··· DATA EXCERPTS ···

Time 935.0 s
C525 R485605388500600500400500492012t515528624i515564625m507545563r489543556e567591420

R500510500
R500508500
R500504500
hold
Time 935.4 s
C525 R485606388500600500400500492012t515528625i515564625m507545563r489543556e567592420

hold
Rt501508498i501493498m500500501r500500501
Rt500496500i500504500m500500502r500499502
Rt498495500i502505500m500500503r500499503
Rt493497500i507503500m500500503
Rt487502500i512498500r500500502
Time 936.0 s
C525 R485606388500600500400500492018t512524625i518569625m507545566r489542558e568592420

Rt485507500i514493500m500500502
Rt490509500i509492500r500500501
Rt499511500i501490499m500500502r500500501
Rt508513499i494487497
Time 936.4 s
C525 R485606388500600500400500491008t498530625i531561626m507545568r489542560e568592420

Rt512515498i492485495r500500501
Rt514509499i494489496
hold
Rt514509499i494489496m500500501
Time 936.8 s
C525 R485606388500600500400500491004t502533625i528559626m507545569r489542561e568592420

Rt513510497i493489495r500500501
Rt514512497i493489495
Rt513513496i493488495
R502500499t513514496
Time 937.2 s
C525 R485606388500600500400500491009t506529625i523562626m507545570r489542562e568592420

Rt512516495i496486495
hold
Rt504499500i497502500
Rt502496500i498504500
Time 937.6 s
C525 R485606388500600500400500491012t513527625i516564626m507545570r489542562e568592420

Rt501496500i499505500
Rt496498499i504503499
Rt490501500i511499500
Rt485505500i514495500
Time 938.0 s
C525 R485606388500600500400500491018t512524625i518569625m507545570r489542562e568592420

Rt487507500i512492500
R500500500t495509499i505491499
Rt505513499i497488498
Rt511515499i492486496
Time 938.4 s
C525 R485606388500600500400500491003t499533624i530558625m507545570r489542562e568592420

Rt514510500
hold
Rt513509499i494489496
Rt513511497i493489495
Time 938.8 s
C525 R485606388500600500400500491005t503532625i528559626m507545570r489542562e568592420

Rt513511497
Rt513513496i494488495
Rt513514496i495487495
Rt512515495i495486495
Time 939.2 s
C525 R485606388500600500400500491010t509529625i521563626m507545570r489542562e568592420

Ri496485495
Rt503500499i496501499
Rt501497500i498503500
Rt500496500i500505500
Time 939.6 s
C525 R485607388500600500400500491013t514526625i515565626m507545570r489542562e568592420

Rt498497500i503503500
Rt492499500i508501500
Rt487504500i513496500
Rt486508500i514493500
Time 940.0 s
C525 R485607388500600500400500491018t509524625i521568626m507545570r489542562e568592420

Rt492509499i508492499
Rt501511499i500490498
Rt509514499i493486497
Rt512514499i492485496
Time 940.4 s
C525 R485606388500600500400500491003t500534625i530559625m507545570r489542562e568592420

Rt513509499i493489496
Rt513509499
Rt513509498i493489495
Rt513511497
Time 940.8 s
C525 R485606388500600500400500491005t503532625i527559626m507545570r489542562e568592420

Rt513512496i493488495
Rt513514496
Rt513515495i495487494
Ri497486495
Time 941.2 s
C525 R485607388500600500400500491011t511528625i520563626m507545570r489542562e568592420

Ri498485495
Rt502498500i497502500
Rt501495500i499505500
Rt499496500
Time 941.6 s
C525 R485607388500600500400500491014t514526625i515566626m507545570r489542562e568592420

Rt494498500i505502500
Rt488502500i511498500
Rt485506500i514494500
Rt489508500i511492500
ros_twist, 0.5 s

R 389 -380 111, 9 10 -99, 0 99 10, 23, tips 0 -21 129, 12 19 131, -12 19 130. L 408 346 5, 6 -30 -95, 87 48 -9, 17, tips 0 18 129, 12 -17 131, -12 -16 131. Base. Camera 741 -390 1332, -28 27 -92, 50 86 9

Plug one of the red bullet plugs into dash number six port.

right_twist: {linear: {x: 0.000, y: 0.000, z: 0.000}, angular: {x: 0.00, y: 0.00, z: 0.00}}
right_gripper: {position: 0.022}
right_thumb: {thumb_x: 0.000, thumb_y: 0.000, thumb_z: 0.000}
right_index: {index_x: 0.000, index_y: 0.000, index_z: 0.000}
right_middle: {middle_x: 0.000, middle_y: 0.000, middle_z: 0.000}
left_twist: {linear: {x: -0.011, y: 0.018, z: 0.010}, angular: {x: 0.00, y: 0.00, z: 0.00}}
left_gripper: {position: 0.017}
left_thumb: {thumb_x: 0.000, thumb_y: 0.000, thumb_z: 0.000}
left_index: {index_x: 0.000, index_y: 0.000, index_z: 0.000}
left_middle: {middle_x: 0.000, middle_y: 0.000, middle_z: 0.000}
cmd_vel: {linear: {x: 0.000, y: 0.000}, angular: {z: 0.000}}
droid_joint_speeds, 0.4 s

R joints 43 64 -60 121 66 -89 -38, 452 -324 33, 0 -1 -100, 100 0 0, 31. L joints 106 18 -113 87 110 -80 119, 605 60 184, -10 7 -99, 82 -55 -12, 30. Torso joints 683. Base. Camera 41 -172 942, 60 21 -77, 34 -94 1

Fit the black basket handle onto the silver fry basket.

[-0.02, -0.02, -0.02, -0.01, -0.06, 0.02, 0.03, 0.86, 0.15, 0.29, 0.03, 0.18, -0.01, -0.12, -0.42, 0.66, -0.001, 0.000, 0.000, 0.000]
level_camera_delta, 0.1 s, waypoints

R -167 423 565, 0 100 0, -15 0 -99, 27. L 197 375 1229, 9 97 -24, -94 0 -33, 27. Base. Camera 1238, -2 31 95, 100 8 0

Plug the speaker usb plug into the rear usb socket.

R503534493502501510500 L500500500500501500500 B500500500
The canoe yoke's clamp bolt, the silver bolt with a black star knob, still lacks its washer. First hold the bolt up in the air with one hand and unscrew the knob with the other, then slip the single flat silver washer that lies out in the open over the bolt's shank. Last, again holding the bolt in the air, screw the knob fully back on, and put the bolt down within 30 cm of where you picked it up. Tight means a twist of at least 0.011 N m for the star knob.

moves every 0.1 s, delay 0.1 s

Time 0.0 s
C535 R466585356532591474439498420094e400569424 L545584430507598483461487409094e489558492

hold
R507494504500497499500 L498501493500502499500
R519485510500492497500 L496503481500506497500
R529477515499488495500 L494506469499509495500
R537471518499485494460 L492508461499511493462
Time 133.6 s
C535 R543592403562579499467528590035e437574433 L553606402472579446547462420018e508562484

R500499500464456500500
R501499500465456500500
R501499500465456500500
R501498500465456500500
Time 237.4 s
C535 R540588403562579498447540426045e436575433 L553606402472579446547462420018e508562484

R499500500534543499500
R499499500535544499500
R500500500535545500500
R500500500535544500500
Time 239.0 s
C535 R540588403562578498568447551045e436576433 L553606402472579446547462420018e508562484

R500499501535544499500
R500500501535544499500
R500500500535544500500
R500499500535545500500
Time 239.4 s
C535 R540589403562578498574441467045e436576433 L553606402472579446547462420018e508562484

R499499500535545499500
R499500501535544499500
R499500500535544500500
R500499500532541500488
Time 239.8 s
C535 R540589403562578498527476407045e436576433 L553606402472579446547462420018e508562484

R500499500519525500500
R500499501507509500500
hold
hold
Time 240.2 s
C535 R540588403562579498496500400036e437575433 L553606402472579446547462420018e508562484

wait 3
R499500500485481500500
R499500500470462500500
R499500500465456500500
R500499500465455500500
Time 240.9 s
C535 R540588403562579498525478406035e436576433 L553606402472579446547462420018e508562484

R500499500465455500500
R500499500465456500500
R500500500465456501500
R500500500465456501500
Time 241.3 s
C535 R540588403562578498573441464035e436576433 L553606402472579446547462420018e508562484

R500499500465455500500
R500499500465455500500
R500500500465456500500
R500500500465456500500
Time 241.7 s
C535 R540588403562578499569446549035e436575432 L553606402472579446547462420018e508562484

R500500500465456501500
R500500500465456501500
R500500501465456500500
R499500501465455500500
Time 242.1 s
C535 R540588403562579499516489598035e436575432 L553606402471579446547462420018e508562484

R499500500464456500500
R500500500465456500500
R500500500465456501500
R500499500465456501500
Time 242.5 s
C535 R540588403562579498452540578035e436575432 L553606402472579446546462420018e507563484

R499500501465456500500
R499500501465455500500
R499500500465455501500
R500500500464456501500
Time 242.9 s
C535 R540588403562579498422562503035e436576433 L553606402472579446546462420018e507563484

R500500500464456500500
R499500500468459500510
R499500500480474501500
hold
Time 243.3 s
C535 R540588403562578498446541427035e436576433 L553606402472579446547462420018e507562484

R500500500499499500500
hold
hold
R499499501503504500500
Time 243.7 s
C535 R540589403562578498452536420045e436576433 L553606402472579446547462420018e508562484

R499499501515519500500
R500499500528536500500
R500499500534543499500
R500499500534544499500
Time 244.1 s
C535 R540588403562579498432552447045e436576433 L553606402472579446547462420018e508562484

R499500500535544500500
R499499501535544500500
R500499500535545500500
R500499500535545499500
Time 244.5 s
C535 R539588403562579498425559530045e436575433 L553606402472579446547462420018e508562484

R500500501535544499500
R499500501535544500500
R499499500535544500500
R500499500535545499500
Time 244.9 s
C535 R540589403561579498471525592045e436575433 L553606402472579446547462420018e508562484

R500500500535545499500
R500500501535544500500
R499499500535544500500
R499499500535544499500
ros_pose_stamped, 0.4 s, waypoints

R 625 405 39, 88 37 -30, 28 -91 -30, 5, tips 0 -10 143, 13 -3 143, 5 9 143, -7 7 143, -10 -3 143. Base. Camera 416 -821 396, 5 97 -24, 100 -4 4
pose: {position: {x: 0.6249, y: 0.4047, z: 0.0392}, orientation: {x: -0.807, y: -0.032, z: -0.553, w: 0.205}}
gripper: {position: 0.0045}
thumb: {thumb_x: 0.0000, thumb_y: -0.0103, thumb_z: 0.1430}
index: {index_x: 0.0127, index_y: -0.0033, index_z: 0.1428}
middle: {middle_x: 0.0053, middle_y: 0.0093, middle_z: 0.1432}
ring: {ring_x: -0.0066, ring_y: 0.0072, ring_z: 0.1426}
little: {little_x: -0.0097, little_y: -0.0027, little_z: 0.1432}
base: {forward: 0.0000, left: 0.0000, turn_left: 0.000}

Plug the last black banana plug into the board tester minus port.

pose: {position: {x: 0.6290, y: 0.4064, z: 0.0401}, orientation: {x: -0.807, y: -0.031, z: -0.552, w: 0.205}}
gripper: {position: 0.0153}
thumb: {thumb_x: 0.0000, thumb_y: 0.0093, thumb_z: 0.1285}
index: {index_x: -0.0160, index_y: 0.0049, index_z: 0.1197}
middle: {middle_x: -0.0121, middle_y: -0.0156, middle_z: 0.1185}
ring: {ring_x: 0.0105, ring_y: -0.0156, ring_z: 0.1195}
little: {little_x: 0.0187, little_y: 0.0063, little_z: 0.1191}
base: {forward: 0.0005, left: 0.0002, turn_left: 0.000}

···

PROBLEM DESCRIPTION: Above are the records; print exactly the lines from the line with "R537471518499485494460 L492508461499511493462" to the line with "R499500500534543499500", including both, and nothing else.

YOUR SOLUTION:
R537471518499485494460 L492508461499511493462
Time 133.6 s
C535 R543592403562579499467528590035e437574433 L553606402472579446547462420018e508562484

R500499500464456500500
R501499500465456500500
R501499500465456500500
R501498500465456500500
Time 237.4 s
C535 R540588403562579498447540426045e436575433 L553606402472579446547462420018e508562484

R499500500534543499500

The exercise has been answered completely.